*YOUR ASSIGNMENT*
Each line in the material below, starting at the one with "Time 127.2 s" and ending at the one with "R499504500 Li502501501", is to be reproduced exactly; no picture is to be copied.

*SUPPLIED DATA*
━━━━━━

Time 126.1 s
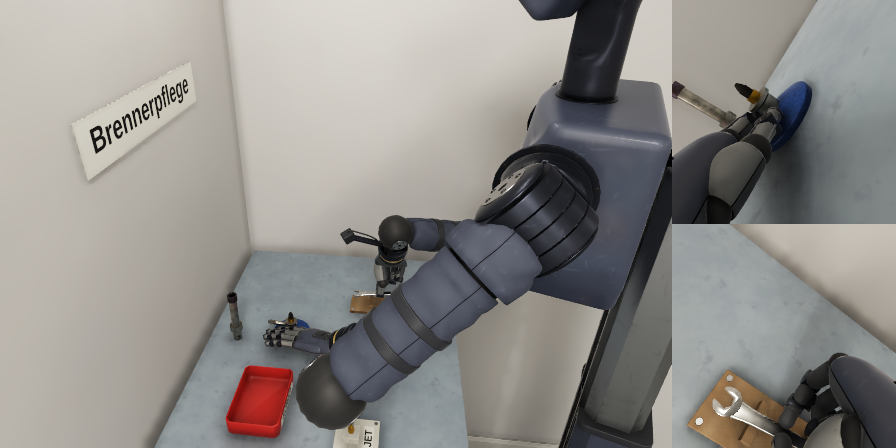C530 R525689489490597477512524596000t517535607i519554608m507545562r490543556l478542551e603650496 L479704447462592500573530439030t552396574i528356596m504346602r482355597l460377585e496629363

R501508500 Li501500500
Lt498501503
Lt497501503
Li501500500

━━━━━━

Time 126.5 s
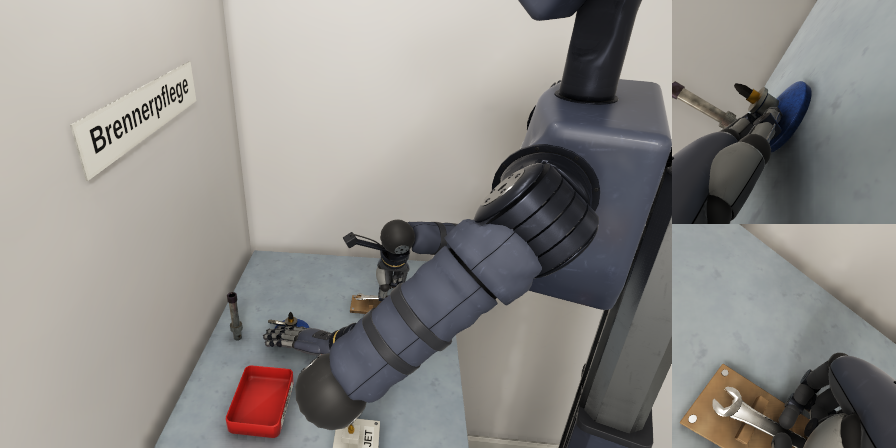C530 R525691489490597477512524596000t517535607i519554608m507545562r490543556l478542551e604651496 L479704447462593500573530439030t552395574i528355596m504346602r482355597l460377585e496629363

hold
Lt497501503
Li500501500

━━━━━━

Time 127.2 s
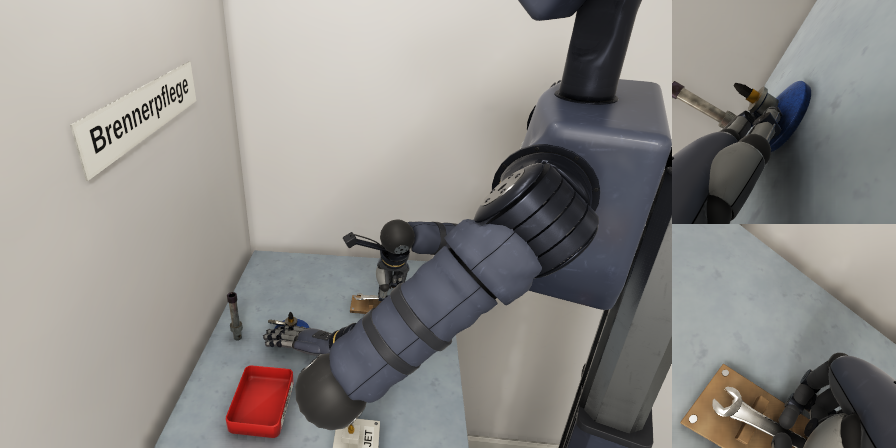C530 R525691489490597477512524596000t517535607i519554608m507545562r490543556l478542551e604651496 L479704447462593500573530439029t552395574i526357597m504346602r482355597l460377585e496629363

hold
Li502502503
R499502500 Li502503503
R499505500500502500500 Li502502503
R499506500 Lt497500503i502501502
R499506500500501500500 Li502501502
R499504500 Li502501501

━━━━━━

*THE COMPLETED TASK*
Time 127.2 s
C530 R525691489490597477512524596000t517535607i519554608m507545562r490543556l478542551e604651496 L479704447462593500573530439029t552395574i526357597m504346602r482355597l460377585e496629363

hold
Li502502503
R499502500 Li502503503
R499505500500502500500 Li502502503
R499506500 Lt497500503i502501502
R499506500500501500500 Li502501502
R499504500 Li502501501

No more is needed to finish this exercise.